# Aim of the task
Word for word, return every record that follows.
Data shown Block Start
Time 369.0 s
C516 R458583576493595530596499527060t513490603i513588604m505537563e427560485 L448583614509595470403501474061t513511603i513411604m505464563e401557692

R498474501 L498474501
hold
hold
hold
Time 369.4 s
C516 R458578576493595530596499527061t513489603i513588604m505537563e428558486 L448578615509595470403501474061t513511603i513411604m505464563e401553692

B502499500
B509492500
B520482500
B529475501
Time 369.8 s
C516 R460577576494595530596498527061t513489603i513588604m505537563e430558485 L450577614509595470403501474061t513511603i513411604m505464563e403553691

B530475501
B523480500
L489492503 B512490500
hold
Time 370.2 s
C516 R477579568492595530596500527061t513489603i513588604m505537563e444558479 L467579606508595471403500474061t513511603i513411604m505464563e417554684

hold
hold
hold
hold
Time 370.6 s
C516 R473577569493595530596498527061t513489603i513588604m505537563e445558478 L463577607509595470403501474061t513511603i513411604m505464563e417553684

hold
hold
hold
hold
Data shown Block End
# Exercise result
Time 369.0 s
C516 R458583576493595530596499527060t513490603i513588604m505537563e427560485 L448583614509595470403501474061t513511603i513411604m505464563e401557692

R498474501 L498474501
hold
hold
hold
Time 369.4 s
C516 R458578576493595530596499527061t513489603i513588604m505537563e428558486 L448578615509595470403501474061t513511603i513411604m505464563e401553692

B502499500
B509492500
B520482500
B529475501
Time 369.8 s
C516 R460577576494595530596498527061t513489603i513588604m505537563e430558485 L450577614509595470403501474061t513511603i513411604m505464563e403553691

B530475501
B523480500
L489492503 B512490500
hold
Time 370.2 s
C516 R477579568492595530596500527061t513489603i513588604m505537563e444558479 L467579606508595471403500474061t513511603i513411604m505464563e417554684

hold
hold
hold
hold
Time 370.6 s
C516 R473577569493595530596498527061t513489603i513588604m505537563e445558478 L463577607509595470403501474061t513511603i513411604m505464563e417553684

hold
hold
hold
hold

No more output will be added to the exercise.